Kylian Mbappé, anziché Marcus Thuram. Sconcertati dall’annuncio a sorpresa dello scioglimento il 9 giugno, i padroni rompono progressivamente il silenzio sulla questione delle elezioni legislative del 30 giugno e del 7 luglio. Se inizialmente alcuni invocavano una barriera contro il Raggruppamento Nazionale (RN), sulla falsariga del calciatore Marcus Thuram, ora la maggior parte dei discorsi mira a rimandare indietro il “estremi”secondo l’espressione usata domenica 16 giugno dal capitano dei Blues, Kylian Mbappé.

Anche se ciò significa fare un ulteriore passo avanti. Prima ancora di sentire giovedì i leader del partito e della coalizione, Patrick Martin, presidente del Medef, ha espresso il suo verdetto in un’intervista pubblicata mercoledì sul sito del Figaro : “Il programma del Raduno Nazionale è pericoloso per l’economia, la crescita e l’occupazione francese; quello del Nuovo Fronte Popolare [NFP] lo è altrettanto, se non di più. » Il capo dei capi dice ad alta voce ciò che i suoi membri mormorano sottovoce: la presenza della France insoumise (LFI) nella coalizione di sinistra concentra i timori degli ambienti economici che, gradualmente, hanno abbandonato i cordoni sanitari anti-RN mischia.
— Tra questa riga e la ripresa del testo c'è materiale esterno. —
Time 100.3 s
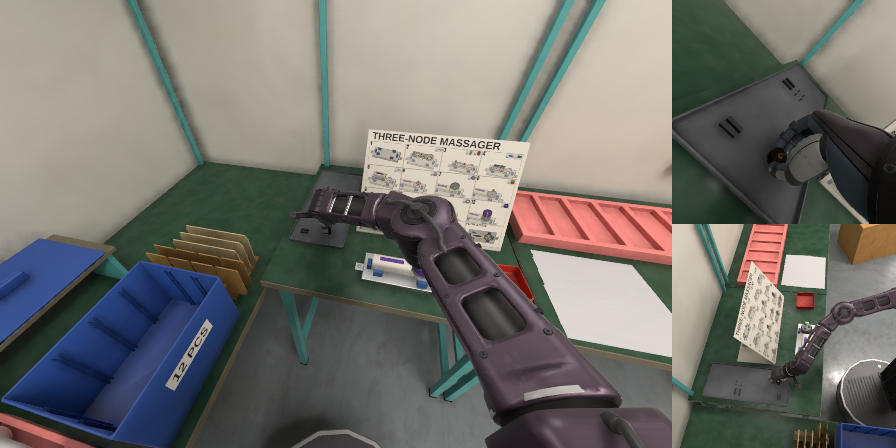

Certamente, tranne che nel settore della difesa dove si sono svolti vertici, come a Safran, la maggior parte dei grandi capi afferma di non aver discusso né con Marine Le Pen né con Jordan Bardella, e nemmeno di essere stata sollecitata. Ma le federazioni settoriali e altre lobby imprenditoriali forniscono il collegamento con il partito leader in Francia. “Per un gran numero di loro i padroni non sono passati alla Marina militare, ma si arrangiano, è vero”deplora Jean-François Rial, direttore generale di Voyageurs du monde, uno dei pilastri della “diga”.

“Partecipare al dibattito pubblico”

La grande domanda ora è se la manifestazione del leader della LR, Eric Ciotti, orchestrata dall’imprenditore conservatore bretone Vincent Bolloré, porterà sulla sua scia quella di grandi uomini d’affari di cui il partito ha bisogno per affermare la propria credibilità nelle questioni economiche. .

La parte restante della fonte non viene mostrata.